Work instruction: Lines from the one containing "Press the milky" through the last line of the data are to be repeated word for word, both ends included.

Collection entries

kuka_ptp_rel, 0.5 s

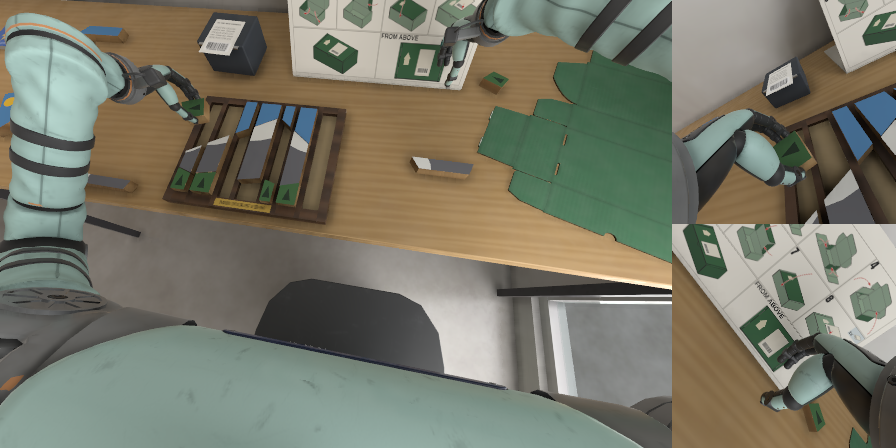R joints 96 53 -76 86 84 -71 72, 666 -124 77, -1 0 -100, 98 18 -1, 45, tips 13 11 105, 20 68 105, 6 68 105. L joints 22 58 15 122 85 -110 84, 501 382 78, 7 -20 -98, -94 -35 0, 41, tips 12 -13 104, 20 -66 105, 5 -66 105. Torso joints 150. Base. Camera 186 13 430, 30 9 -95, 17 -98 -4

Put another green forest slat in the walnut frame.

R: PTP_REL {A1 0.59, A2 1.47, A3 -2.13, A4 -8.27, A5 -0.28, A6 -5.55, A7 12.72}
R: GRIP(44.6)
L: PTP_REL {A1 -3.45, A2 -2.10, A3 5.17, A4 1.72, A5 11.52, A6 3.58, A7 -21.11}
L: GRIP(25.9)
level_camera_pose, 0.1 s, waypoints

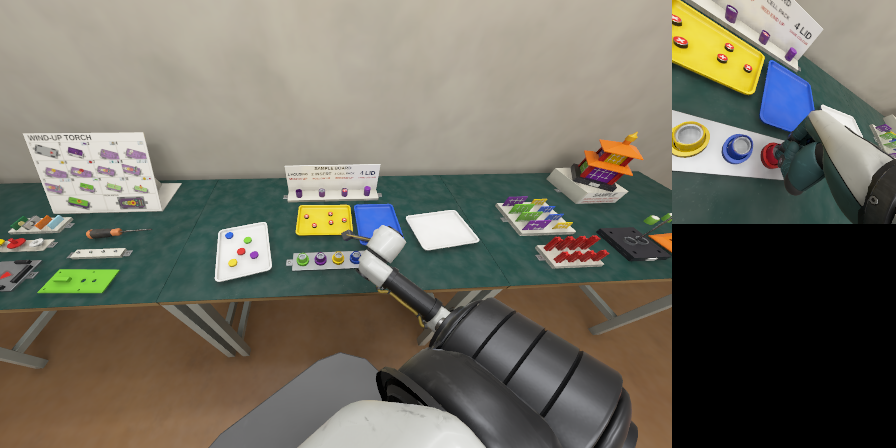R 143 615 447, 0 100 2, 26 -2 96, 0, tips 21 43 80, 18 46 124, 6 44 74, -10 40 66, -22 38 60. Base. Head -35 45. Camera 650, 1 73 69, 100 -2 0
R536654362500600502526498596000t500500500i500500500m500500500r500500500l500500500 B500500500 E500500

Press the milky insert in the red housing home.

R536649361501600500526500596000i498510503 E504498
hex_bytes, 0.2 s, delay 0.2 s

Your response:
Press the milky insert in the red housing home.

R536649361501600500526500596000i498510503 E504498
hex_bytes, 0.2 s, delay 0.2 s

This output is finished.